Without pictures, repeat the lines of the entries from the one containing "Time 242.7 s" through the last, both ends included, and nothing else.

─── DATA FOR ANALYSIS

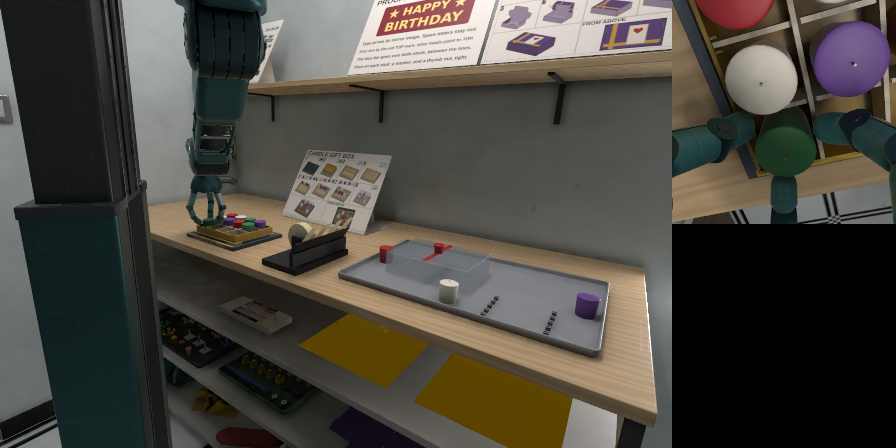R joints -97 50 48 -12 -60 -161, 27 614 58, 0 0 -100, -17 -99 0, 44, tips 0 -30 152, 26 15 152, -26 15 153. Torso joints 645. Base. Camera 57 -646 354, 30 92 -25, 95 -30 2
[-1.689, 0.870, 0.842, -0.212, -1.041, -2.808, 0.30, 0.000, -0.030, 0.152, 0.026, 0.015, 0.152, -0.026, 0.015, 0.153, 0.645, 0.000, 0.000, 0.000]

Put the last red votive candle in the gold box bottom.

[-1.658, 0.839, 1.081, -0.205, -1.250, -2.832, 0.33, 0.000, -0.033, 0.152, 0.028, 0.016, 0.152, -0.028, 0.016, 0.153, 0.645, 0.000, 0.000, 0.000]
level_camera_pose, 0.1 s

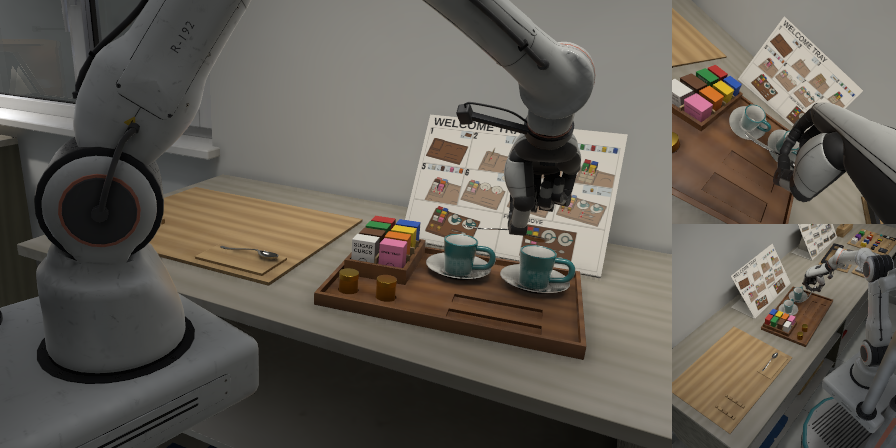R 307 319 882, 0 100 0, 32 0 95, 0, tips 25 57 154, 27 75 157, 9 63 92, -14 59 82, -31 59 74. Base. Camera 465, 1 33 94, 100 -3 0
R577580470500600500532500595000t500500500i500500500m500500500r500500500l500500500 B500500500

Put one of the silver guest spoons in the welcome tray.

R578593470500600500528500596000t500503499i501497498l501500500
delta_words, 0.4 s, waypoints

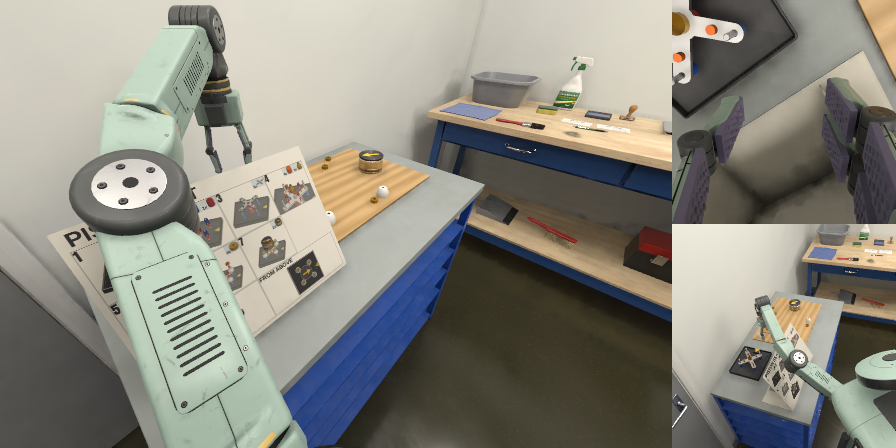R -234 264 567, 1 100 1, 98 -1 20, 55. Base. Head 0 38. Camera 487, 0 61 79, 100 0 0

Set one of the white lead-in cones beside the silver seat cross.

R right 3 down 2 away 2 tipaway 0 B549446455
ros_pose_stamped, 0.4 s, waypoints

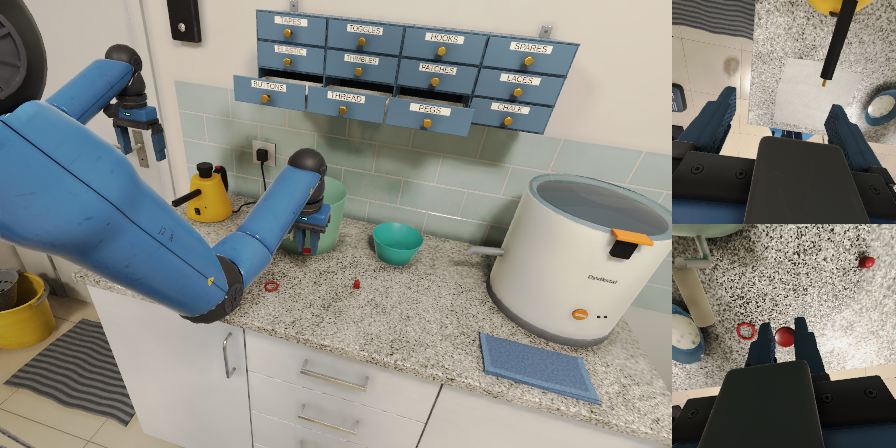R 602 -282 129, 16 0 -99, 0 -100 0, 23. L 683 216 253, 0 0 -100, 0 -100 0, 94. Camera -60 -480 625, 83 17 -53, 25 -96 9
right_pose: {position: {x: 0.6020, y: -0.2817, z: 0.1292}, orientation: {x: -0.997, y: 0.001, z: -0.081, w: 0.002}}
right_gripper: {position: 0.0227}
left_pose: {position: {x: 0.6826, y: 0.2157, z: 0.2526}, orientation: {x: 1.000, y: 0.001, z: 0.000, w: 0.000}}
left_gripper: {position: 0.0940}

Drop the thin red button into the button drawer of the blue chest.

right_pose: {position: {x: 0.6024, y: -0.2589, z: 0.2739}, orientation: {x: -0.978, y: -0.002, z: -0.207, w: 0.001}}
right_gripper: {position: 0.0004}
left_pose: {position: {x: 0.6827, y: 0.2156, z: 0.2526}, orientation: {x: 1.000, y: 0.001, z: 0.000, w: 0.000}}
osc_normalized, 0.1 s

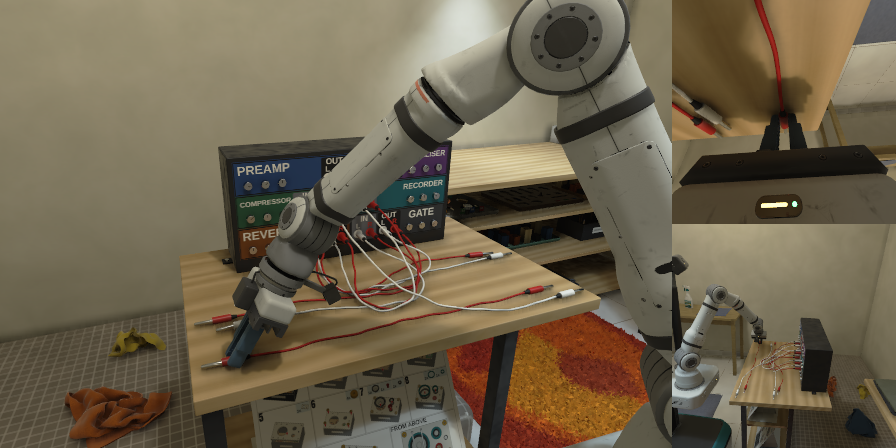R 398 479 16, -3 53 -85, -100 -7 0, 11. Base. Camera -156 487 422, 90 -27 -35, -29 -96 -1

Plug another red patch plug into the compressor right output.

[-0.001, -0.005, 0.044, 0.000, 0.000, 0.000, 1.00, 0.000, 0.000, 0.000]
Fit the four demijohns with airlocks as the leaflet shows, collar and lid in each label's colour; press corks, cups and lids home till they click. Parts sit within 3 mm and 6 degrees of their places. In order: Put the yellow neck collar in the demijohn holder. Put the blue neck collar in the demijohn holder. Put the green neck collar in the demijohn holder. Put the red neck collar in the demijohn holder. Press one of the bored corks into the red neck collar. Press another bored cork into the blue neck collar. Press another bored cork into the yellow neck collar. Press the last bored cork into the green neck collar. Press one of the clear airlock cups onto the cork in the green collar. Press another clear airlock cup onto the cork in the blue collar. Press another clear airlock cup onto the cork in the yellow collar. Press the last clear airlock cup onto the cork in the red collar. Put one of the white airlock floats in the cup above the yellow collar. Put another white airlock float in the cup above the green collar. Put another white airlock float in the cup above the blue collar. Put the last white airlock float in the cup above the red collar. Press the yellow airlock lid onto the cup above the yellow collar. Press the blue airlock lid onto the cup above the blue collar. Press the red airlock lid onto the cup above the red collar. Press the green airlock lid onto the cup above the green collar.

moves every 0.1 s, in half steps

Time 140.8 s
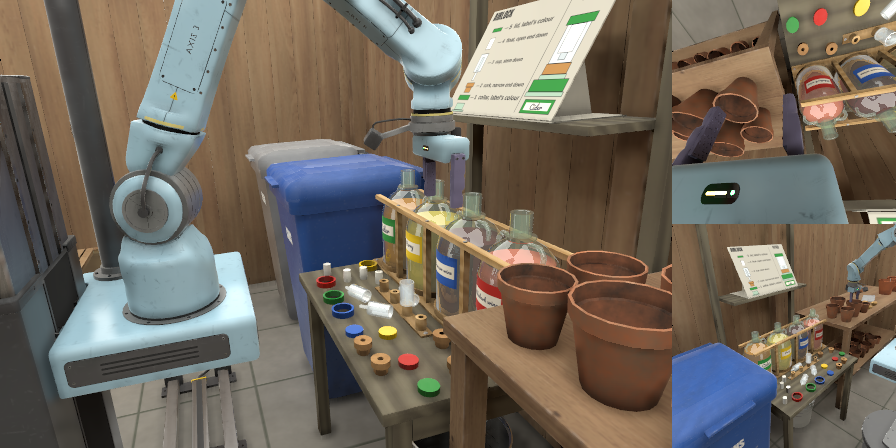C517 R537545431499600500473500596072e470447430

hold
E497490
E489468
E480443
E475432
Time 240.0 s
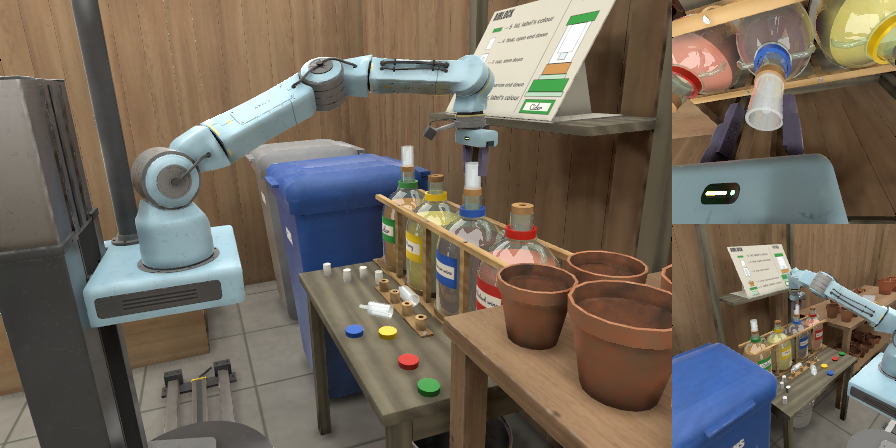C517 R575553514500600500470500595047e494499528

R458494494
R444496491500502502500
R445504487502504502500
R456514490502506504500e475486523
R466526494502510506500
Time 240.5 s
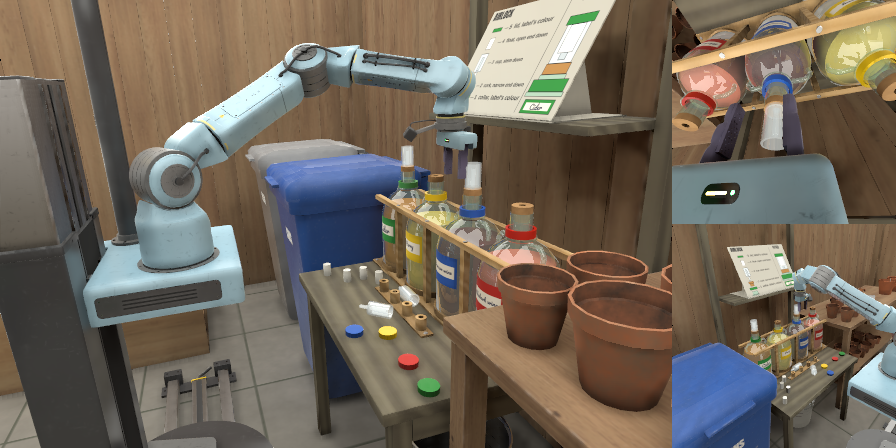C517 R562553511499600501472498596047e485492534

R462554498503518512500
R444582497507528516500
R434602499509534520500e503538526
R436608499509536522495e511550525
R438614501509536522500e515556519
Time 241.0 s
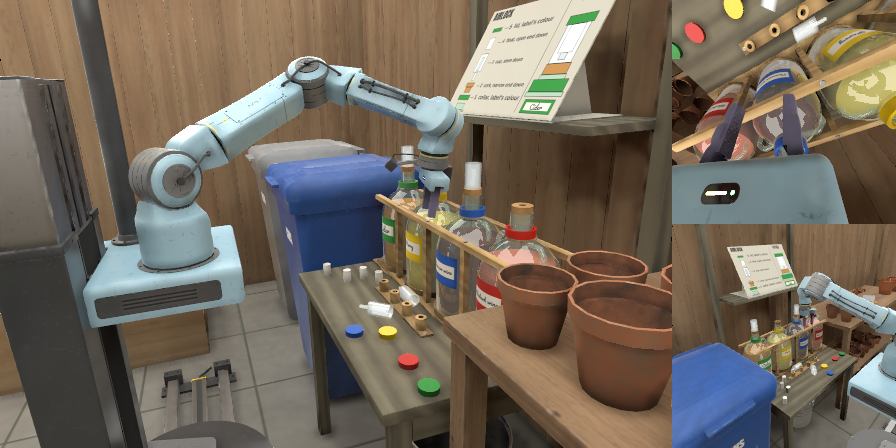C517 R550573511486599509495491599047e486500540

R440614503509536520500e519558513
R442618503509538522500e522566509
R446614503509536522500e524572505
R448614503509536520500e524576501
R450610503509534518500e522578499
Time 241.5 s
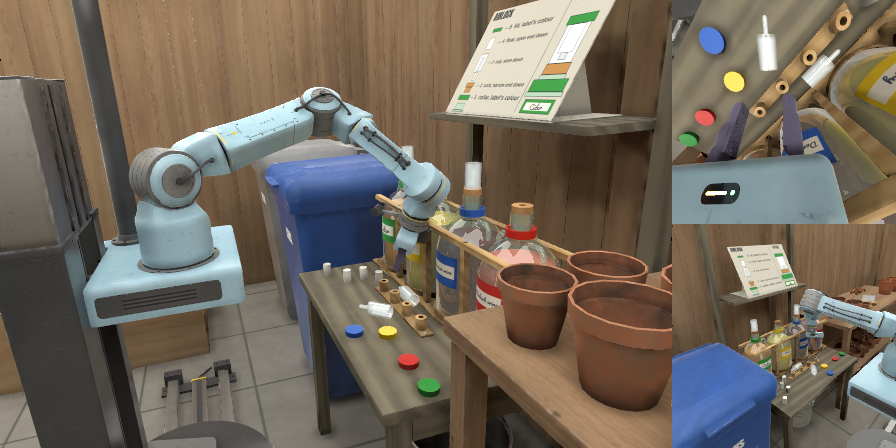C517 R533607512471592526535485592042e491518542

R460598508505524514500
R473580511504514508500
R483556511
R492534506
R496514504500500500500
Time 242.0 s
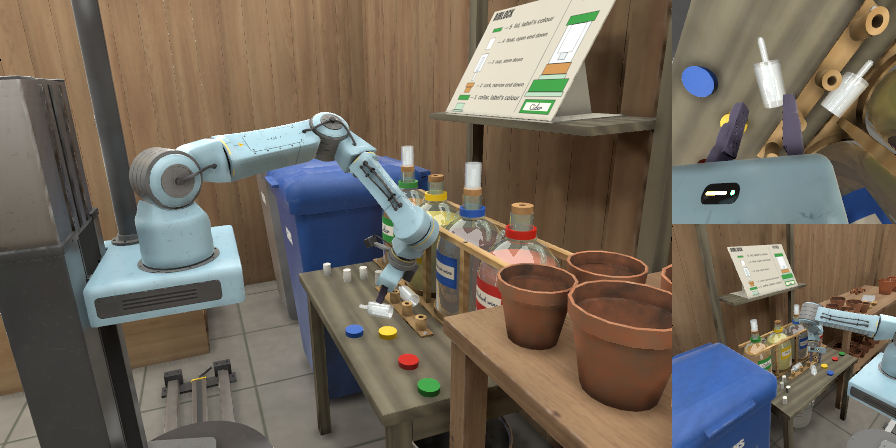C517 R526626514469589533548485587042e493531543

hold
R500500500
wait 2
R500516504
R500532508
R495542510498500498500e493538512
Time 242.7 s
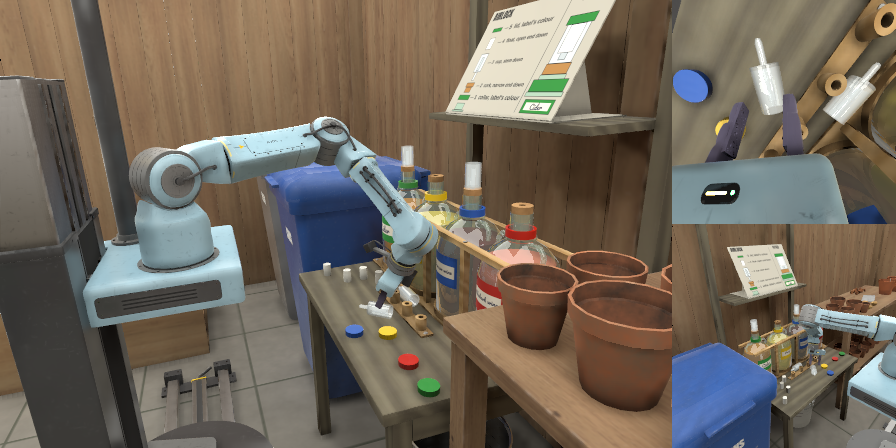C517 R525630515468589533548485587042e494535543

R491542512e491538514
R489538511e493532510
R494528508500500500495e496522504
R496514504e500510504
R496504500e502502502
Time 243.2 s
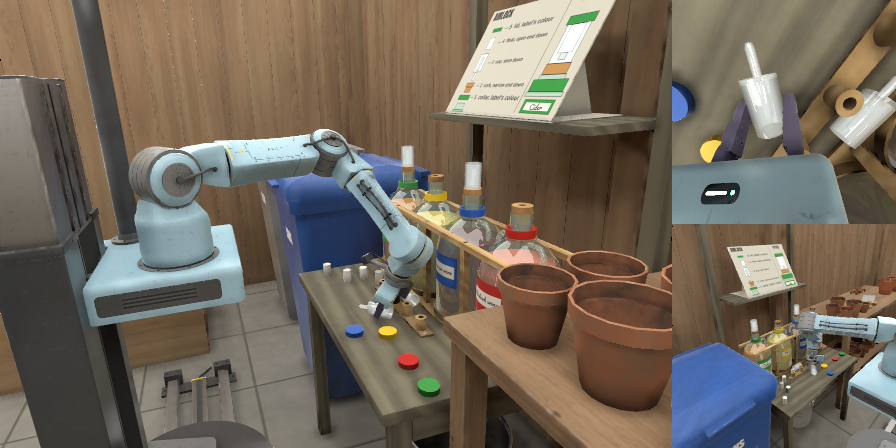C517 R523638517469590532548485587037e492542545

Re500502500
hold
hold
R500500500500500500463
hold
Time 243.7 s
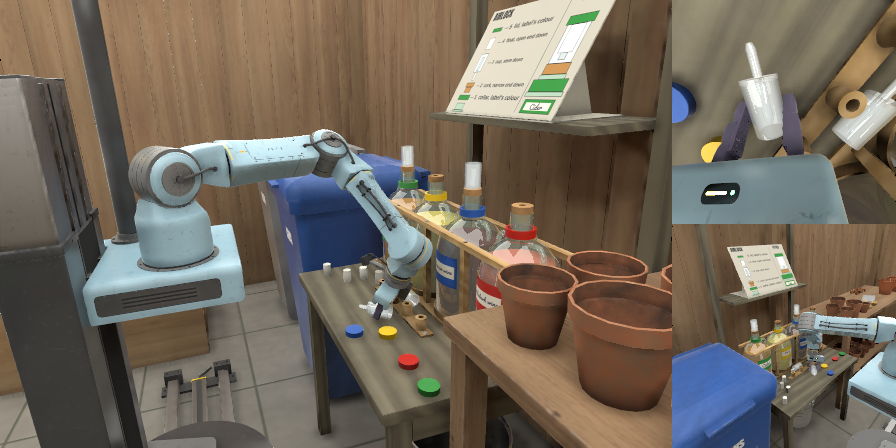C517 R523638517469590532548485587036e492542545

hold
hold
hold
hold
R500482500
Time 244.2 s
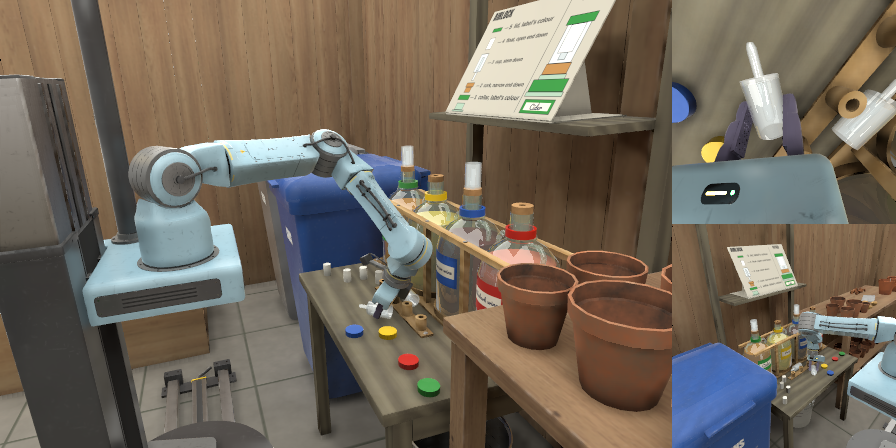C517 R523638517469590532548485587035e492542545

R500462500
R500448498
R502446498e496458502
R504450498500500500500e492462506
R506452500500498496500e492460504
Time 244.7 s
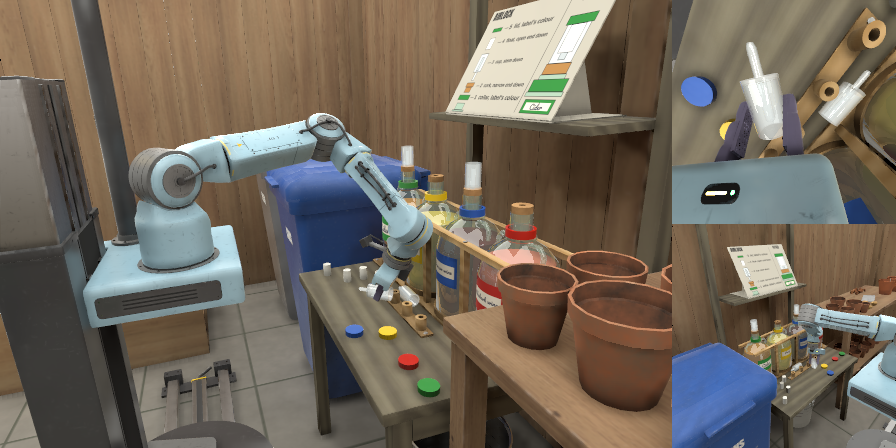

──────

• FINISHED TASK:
Time 242.7 s
C517 R525630515468589533548485587042e494535543

R491542512e491538514
R489538511e493532510
R494528508500500500495e496522504
R496514504e500510504
R496504500e502502502
Time 243.2 s
C517 R523638517469590532548485587037e492542545

Re500502500
hold
hold
R500500500500500500463
hold
Time 243.7 s
C517 R523638517469590532548485587036e492542545

hold
hold
hold
hold
R500482500
Time 244.2 s
C517 R523638517469590532548485587035e492542545

R500462500
R500448498
R502446498e496458502
R504450498500500500500e492462506
R506452500500498496500e492460504
Time 244.7 s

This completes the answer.